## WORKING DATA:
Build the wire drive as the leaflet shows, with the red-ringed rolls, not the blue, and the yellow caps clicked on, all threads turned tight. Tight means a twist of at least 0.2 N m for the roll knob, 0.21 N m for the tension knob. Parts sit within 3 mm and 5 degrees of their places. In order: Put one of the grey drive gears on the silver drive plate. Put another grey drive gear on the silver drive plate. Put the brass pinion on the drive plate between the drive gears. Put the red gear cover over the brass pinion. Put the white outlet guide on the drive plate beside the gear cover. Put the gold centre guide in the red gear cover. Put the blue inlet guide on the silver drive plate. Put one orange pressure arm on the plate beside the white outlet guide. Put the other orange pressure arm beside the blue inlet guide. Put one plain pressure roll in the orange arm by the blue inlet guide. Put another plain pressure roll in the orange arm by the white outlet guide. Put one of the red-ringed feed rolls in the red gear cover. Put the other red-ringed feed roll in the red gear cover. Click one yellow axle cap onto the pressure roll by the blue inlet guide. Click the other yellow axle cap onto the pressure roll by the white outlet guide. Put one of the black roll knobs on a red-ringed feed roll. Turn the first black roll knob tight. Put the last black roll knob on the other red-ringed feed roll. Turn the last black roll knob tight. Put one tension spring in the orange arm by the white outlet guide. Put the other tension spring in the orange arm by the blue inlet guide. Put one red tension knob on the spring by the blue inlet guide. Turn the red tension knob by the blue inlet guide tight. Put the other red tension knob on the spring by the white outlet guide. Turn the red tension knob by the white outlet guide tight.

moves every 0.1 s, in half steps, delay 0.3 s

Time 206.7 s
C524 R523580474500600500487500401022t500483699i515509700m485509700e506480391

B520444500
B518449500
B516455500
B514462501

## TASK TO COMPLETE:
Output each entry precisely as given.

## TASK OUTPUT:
Build the wire drive as the leaflet shows, with the red-ringed rolls, not the blue, and the yellow caps clicked on, all threads turned tight. Tight means a twist of at least 0.2 N m for the roll knob, 0.21 N m for the tension knob. Parts sit within 3 mm and 5 degrees of their places. In order: Put one of the grey drive gears on the silver drive plate. Put another grey drive gear on the silver drive plate. Put the brass pinion on the drive plate between the drive gears. Put the red gear cover over the brass pinion. Put the white outlet guide on the drive plate beside the gear cover. Put the gold centre guide in the red gear cover. Put the blue inlet guide on the silver drive plate. Put one orange pressure arm on the plate beside the white outlet guide. Put the other orange pressure arm beside the blue inlet guide. Put one plain pressure roll in the orange arm by the blue inlet guide. Put another plain pressure roll in the orange arm by the white outlet guide. Put one of the red-ringed feed rolls in the red gear cover. Put the other red-ringed feed roll in the red gear cover. Click one yellow axle cap onto the pressure roll by the blue inlet guide. Click the other yellow axle cap onto the pressure roll by the white outlet guide. Put one of the black roll knobs on a red-ringed feed roll. Turn the first black roll knob tight. Put the last black roll knob on the other red-ringed feed roll. Turn the last black roll knob tight. Put one tension spring in the orange arm by the white outlet guide. Put the other tension spring in the orange arm by the blue inlet guide. Put one red tension knob on the spring by the blue inlet guide. Turn the red tension knob by the blue inlet guide tight. Put the other red tension knob on the spring by the white outlet guide. Turn the red tension knob by the white outlet guide tight.

moves every 0.1 s, in half steps, delay 0.3 s

Time 206.7 s
C524 R523580474500600500487500401022t500483699i515509700m485509700e506480391

B520444500
B518449500
B516455500
B514462501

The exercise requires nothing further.